Ukrainian and Western officials say Russia is refocusing its offensive on the Donbas region of eastern Ukraine.

BERLIN — Germany’s president is admitting mistakes in policy toward Russia in his previous job as foreign minister.

President Frank-Walter Steinmeier served twice as ex-Chancellor Angela Merkel’s foreign minister, most recently from 2013 to 2017, and before that as ex-Chancellor Gerhard Schroeder’s chief of staff. In that time, Germany pursued dialogue with Russian President Vladimir Putin and cultivated close energy ties.

Steinmeier told ZDF television Tuesday that “we failed on many points,” including efforts to encourage Russia toward democracy and respecting human rights.

The president conceded that “there were different assessments” of Russia among European countries. He added: “It is true that we should have taken the warnings of our eastern European partners more seriously, particularly regarding the time after 2014” and the building of the Nord Stream 2 gas pipeline.

Sticking to that project was a mistake that cost Germany “a lot of credit and credibility” in eastern Europe, he said. Chancellor Olaf Scholz suspended the pipeline in the week Russia invaded Ukraine.

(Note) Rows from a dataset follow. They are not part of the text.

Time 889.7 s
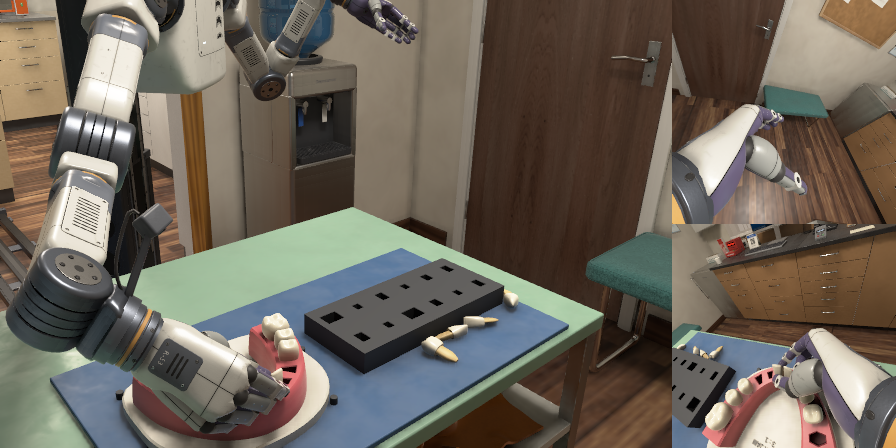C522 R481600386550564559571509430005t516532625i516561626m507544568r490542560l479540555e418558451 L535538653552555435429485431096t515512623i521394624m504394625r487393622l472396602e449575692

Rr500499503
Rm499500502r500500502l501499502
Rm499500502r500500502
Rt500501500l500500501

LVIV, Ukraine — Ukraine’s General Staff reports Tuesday morning that Russia is regrouping its troops and preparing for an offensive in Donbas.

“The goal is to establish full control over the territory of Donetsk and Luhansk regions,” the update posted on the General Staff’s Facebook page says.

In the Donetsk and Luhansk regions, the Russian military are focusing their efforts on taking control of Popasna and Rubizhne cities, as well as establishing full control over Mariupol, the General Staff said. Other towns and settlements in the two regions are subject to continued shelling.

The Russian troops also continue to block Kharkiv, according to the General Staff.

BANGKOK — A report by the World Bank says disruptions to supplies of commodities, financial strains and higher prices are among the shocks from the war in Ukraine that will slow economies in Asia in coming months.

The report released Tuesday forecasts slower growth and rising poverty in the Asia-Pacific region this year. Growth for the region is estimated at 5%, down from the original forecast of 5.4%. It anticipates that China, the region’s largest economy, will expand at a 5% pace.

The report says “multiple shocks” are adding to troubles for people and for businesses and that governments whose finances have been stretched by the pandemic have less capacity to help.